Users also want to be able to swap in different versions of each major component. For example, a particular run might demand a fully prognostic atmosphere model, coupled with a prescribed ocean parameterization (taken from observational data, for example). Then, within each major component, users might want different configurations:  multiple dynamic cores, multiple chemistry modes, etc.

Another source of complexity comes from resolutions. Model components now run over a much wider range of resolutions, and the re-gridding challenges are substantial. And finally, whereas the old model used rectangular latitude-longitude grids, now people want to accommodate many different types of grid.

2) Ultra-high resolution. The trend towards higher resolution grids poses serious challenges for scalability, especially given the massive increase in volume of data being handled. All components (and the coupler) need to be scalable in terms of both memory and performance.

Higher resolution increases the need for more parallelism, and there has been tremendous progress on this in the last few years. A few years back, as part of the DOE/LLNL grand challenge, CCSM3 managed 0.5 simulation years per day, running on 4,000 cores, and this was considered a great achievement. This year, the new version of CESM has successfully run on 80,000 cores, to give 3 simyears per day in a very high resolution model: 0.125° grid for the atmosphere, 0.25° for the land and 0.1° for the ocean.

Interestingly, in these highly parallel configurations, the ocean model, POP, is no longer dominant for processing time; the sea ice and atmosphere models start to dominate because the two of them are coupled sequentially. Hence the ocean model scales more readily.

3) Data assimilation. For weather forecasting models, this has long been standard analysis practice. Briefly, the model state and the observational data are combined at each timestep to give a detailed analysis of the current state of the system, which helps to overcome limitations in both the model and the data, and to better understand the physical processes underlying the observational data. It’s also useful in forecasting, as it allows you to arrive at a more accurate initial state for a forecast run.

In climate modeling, data assimilation is a relatively new capability. The current version of the CESM can do data assimilation in both the atmosphere and ocean. The new framework also supports experiments where multiple versions of the same component are used within a run. For example, the model might have multiple atmosphere components in a single simulation, each coupled with its own instance of the ocean, where one is an assimilation module and the other a prognostic model.

4) The needs of the user community. Supporting a broad community of model users adds complexity, especially as the community becomes more diverse. The community needs more frequent releases of the model (e.g. more often than every six years!), and people ned to be able to merge new releases more easily into their own sandboxes.

These challenges have inspired a number of software infrastructure improvements in the CESM. Mariana described a number of advances.

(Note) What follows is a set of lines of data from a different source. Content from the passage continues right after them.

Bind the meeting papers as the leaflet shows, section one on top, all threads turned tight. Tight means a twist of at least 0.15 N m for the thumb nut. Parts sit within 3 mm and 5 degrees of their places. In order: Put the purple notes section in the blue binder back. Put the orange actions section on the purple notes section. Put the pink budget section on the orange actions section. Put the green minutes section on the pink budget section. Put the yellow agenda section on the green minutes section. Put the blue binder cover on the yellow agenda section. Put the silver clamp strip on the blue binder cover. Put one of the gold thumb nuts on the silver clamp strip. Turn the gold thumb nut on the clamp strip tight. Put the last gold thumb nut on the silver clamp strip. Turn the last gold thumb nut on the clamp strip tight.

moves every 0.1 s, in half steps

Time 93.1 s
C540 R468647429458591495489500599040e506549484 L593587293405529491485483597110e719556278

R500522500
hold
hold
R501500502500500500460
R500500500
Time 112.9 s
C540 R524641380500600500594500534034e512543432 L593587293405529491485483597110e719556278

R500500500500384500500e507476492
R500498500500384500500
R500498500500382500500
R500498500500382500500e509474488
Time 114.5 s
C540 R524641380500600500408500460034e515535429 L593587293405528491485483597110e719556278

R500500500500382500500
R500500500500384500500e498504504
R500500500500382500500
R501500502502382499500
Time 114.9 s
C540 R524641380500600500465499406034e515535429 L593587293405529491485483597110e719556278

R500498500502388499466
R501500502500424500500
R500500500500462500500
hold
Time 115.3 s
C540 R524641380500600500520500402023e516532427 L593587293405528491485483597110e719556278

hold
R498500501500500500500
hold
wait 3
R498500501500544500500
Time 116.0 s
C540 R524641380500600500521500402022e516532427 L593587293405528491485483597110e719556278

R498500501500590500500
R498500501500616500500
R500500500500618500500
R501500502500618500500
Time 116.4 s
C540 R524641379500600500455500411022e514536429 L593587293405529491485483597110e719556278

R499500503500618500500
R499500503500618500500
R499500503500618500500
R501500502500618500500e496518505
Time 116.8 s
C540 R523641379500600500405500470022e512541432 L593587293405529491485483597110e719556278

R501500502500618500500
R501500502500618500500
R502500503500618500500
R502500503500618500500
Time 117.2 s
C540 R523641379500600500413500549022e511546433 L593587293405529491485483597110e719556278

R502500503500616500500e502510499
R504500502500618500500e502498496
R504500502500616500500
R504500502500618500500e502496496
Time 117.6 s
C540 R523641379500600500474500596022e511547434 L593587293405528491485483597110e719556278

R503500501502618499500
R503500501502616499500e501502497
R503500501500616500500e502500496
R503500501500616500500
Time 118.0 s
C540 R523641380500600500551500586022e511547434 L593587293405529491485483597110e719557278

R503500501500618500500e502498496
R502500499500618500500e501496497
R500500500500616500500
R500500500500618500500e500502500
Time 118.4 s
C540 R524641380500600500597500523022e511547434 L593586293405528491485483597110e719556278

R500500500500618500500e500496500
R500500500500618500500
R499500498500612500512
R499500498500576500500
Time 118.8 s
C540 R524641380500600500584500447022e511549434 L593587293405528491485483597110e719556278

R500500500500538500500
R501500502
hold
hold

The old model, CCSM3 was run as multiple executables, one for each major component, exchanging data with a coupler via MPI. And each component used to have its own way of doing coupling. But this kills efficiency – processors end up idling when a component has to wait on data from the others. It’s also very hard in this scheme to understand the time evolution as the model runs, which then also makes it very hard to debug. And the old approach was notoriously hard to port to different platforms.

The new framework has a top level driver that controls time evolution, with all coupling done at the top level. Then the component models can be laid out across the available processors, either all in parallel, or in a hybrid parallel-sequential mode. For example, atmosphere, land scheme and sea ice modules might be called in sequence, with the ocean model running in parallel with the whole set. The chosen architecture is specified in a single XML file. This brings a number of benefits:

  • Better flexibility for very different platforms;
  • Facilitates model configurations with huge amounts of parallelism across a very large number of processors;
  • Allows the coupler & components to be ESMF compliant, so the model can can couple with other ESMF compliant models;
  • Integrated release cycle – it’s now all one model, whereas in the past each component model had it’s own separate releases.
  • Much easier to debug, as it’s easier to follow the time evolution.

The new infrastructure also includes scripting tools that support the process of setting up an experiment, and making sure it runs with optimal performance on a particular platform. For example, the current release includes script to create wide variety of out-of-the-box experiments. It also includes a load balancing tool, to check how much time each component is idle during a run, and new scripts with hints for porting to new platforms, based on a set of generic machine templates.

The model also has a new parallel I/O library (PIO), which adds a layer of abstraction between the data structures used in each model component and the arrangement of the data when written to disk.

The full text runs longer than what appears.